With Champlin’s guidance and “here’s what you need to do” mentality, Crowther sent teaching applications to schools across New Hampshire and ended up getting hired right back where he started: Laconia.
“There was an immediate familiarity and comfortability,” said Crowther. “I was very lucky that that’s where I ended up starting my education career.”
Meanwhile, during his first 2½ years teaching at Laconia, having parent-teacher conferences with some of his friends from high school whose kids were now his students, he was also pursuing his master’s in education at Plymouth State. This degree would allow him to graduate from a teaching intern to a full-time licensed teacher.
Crowther’s life took another turn, this time for the better, on the day of his masters graduation. Instead of celebrating another degree, he was unable to attend due to an even bigger milestone: the birth of his daughter, Allyson.
Allyson — thoughtful, emotional and empathetic — and his son, Jackson — wild, bold and sweet — are now 10 and 8. Crowther is invested in watching his kids grow up but, as any loving father would, trying to keep them kids as long as he can.
He attends as many sports games and family excursions as possible, and the family will get creative to make sure Crowther gets to where he wants to be. “If it’s an inaccessible field, we decide how inaccessible that means,” said Cristina.
Crowther’s job allows him to invest himself in more than just his own kids, whether that be a student who is homeless or one that has not shown up to class in 30 days. Caring for children beyond his own is a balancing act.
“Realizing that I have a 10- and 8-year-old who only see joy in life right now, and making sure that that is the priority when we get home – we make a concerted effort to do that,” Crowther said.
Crowther was at the top of the math department at the high school in New Hampshire’s capital and when COVID tried to shut his life down. In true Crowther fashion, he kept pushing and enrolled in a doctorate program at Southern New Hampshire University, a degree he will continue to pursue as assistant principal next year.
Somehow, on top of his ambitious academic and career pursuits, Crowther never left sports behind. He plays adaptive sports like waterskiing, lacrosse and downhill skiing, but found his community through competitive wheelchair rugby.
“ ‘If you’re going to be a real quad, this is what you need to get used to,’ ” he recalled the team telling him on his first day of practice, taking any extra equipment and cushioning off his wheelchair.
At first he wanted no part of it.

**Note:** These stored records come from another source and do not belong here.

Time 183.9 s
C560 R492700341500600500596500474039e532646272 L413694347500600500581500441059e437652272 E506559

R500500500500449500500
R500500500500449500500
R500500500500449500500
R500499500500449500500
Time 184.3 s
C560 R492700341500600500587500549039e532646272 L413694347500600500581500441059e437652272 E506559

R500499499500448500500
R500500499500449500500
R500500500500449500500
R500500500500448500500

A chair-on-chair contact sport after recently breaking his neck sounded nightmare-ish to Crowther.
“Second practice, they made me get in a chair, and I’ve loved it since,” he said.

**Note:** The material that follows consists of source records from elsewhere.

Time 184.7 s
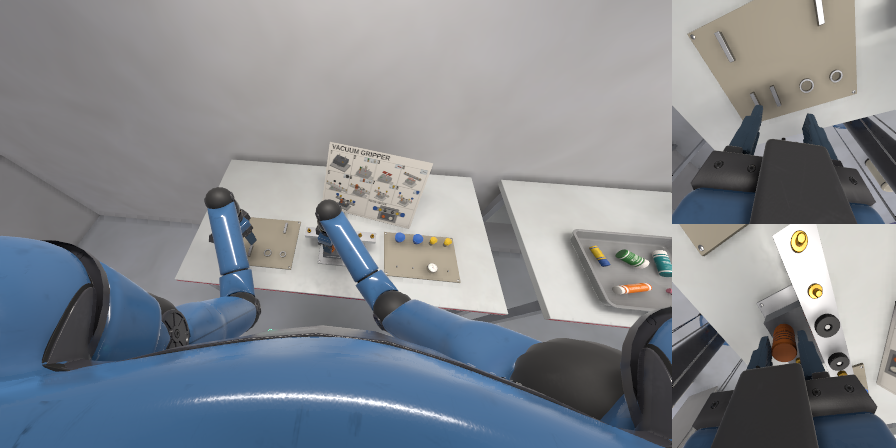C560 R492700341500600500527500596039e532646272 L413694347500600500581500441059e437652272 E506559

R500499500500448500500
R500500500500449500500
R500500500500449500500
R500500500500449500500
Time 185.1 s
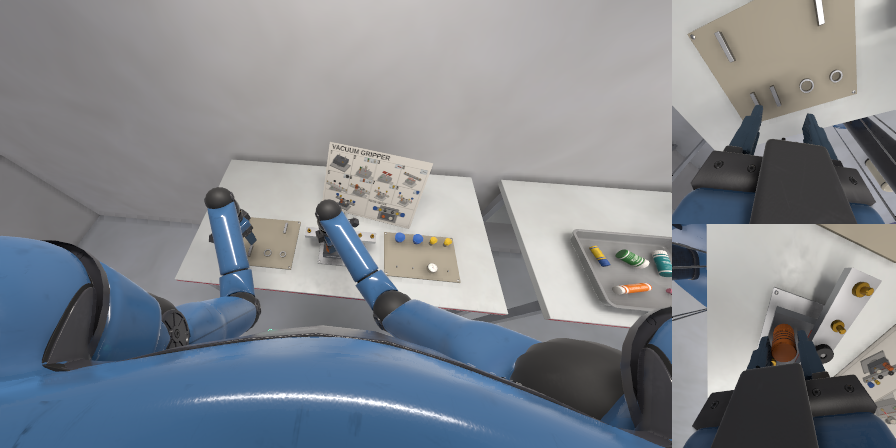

The Northeast Passage Wildcats, his rugby team, helped him through major lifestyle adjustments, one of which was travel.
Crowther’s first time traveling in his chair was to West Palm Beach, Fla., for a tournament with the team. Ever since the team taught him how to navigate an airport, he has traveled comfortably, returning home to Scotland three times since the accident.
Rugby has built a community for Crowther and also for his family. Cristina has other wives of team members to ask questions to, and the kids hop into their dad’s chair after games to wheel around as fast as they can, smashing into everything around them.

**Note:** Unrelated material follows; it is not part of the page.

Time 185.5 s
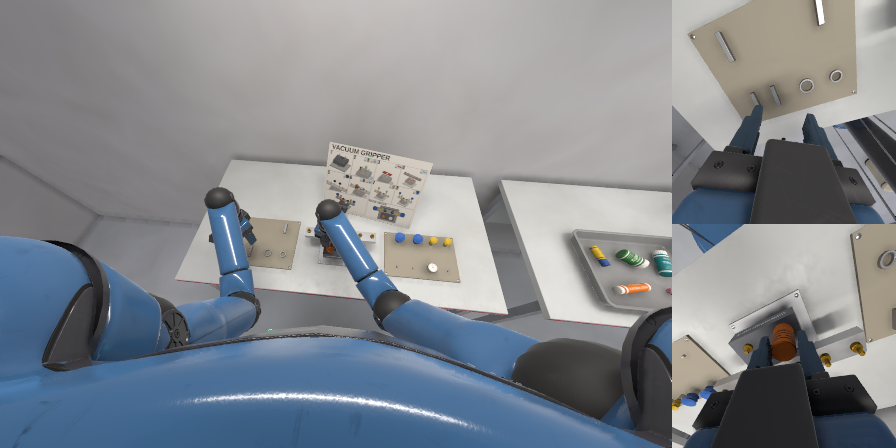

When asked about how he talks about his accident and handicap abilities with his kids, Crowther put it simply: “It’s never been a hard conversation.”
During the first few days of each school year, Crowther tells his students about his accident and the things he is still able to do. For many students, Crowther’s wheelchair was familiar, as Gene Connolly was also in a chair when he was principal at Concord High due to his battle with ALS.
“If you knew Gene, he was always one to be self-deprecating and a man with a great sense of humor, as am I,” said Crowther. “So when we were both on wheels, we had a couple of funny conversations back and forth about that.”
Since the accident, Crowther has felt unwavering support which powers him forward.
“I’m going to pursue all my goals and make sure that I don’t give anybody a reason to doubt me,” said Crowther.